We undertook an announced comprehensive inspection on Wednesday 30 March 2016. We gave the provider 48 hours’ notice of our intention to undertake an inspection. This was because the organisation provides a domiciliary care service and we needed to be sure that someone would be at the agency office that could assist us with the inspection. This service was registered by CQC on 12 October 2015 and this was the first inspection for this location.Able Carers York/Harrogate is registered to provide personal care for people with a range of varying needs including dementia, learning disabilities or autistic spectrum disorder, mental health, older people, physical disability, sensory impairment and younger people who live in their own homes.
At the time of our inspection, 76 people received a personal care service. The service provides domiciliary care and support services from the registered office location, on the outskirts of York.
The registered provider is required to have a registered manager in post and on the day of this inspection, there was a registered manager registered with the Care Quality Commission (CQC). A registered manager is a person who has registered with the CQC to manage the service. Like registered providers, they are “registered persons’. Registered persons have legal responsibility for meeting the requirements in the Health and Social Care Act 2008 and associated regulations about how the service is run.
People who used the service told us they felt safe and we found that care workers knew how to protect people from avoidable harm. Risk assessments and risk management plans were in place and they were regularly reviewed and updated in line with the person’s needs.
Accidents and incidents were appropriately investigated and recorded with clear details of investigations and actions taken to help prevent re-occurrence.
The registered provider had a robust recruitment process in place including sufficient checks to help ensure that the care workers recruited were considered suitable to work with vulnerable people. We saw care workers underwent an induction programme followed by a supervised introduction to people. People told us they received consistent care from care workers who they knew.
Where people required support with their medication this was provided appropriately. Risk assessments were completed and training provided to care workers to help them ensure that they followed the agency’s policies and procedures. Care plans included protocols for medicines, which were prescribed for people with specific conditions.
Care workers told us they felt well supported and we saw good communication and relationships between care workers, management, people who used the service and outside agencies such as the local authority and health workers.
The registered provider had a training plan in place and we saw that this was managed and recorded electronically to ensure that they had the up to date skills they needed to carry out their duties effectively. Competencies were annually reviewed. Training included safeguarding, moving and handling, medicine management and health and safety. Person centred training was provided for care workers to meet people’s individual needs and included diabetes, dementia and Parkinson’s disease.
Training was available for care workers in the Mental Capacity Act 2005 and the registered provider had a policy in place. Care workers had a basic understanding of the MCA and they understood the importance of people being supported to make decisions for themselves.
The registered manager told us care workers do not receive training in the Mental Health Act. They told us they refer any concerns or changes in people’s behaviour to the Community Mental Health Team (CMHT). They told us they were looking at further training for care workers in mental health awareness.
People received support with eating and drinking. Support was varied dependent on their individual circumstances. Appropriate professional advice was identified where necessary to ensure people’s health needs were supported.

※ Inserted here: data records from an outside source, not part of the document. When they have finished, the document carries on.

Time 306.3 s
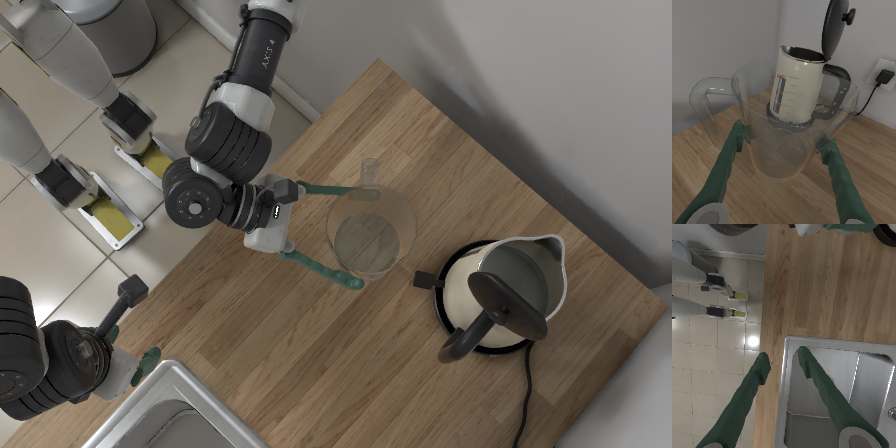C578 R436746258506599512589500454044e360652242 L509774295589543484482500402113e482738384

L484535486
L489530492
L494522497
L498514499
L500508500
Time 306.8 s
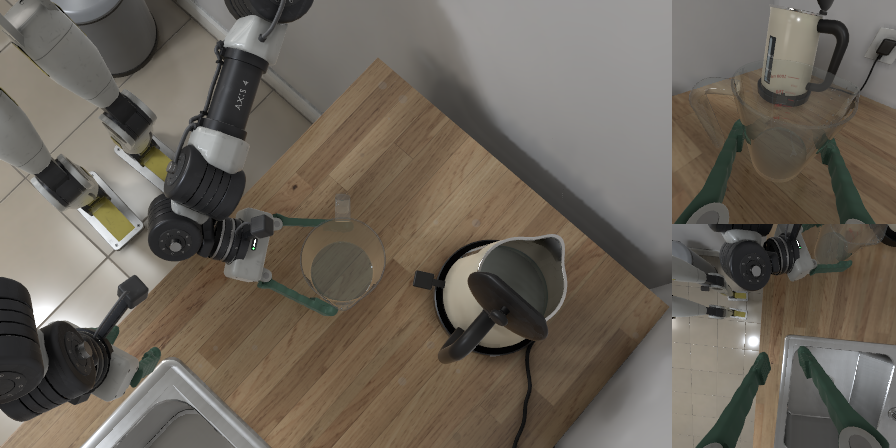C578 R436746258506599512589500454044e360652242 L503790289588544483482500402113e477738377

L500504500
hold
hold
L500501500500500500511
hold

People told us that the service was responsive to their needs. We saw that care plans were person centred and focused on the individual needs of the person being supported. They included peoples’ preferences, likes and dislikes. All of the people we spoke with confirmed that they had been involved in discussions regarding their care.
The registered provider had a compliments and complaints policy and procedure. People said they were confident in raising concerns. Each person was given a copy of the complaints procedure. People told us that complaints were listened to and resolved. Care workers told us they knew how to complain and that they were confident any complaints would be listened to and acted on.

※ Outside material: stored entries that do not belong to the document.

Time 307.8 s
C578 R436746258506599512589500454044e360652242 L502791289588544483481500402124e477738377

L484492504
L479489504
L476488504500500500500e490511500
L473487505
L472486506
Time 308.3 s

We saw that the registered provider worked effectively with external agencies, other health, and social care professionals to provide consistent care to a high standard for people. This ensured that they were responsive to people’s changing needs.
New care workers had undertaken training in end of life care. The registered provider had a schedule of training planned for April 2016 so all care workers were able to support people with their wishes and preferences and ensure that people were treated with dignity, comfort and respect at the end of their life.
People and care workers we spoke with told us they thought highly of the management and told us they were happy with the way the service was managed. The registered manager understood how to meet the conditions of their registration with the Care Quality Commission (CQC).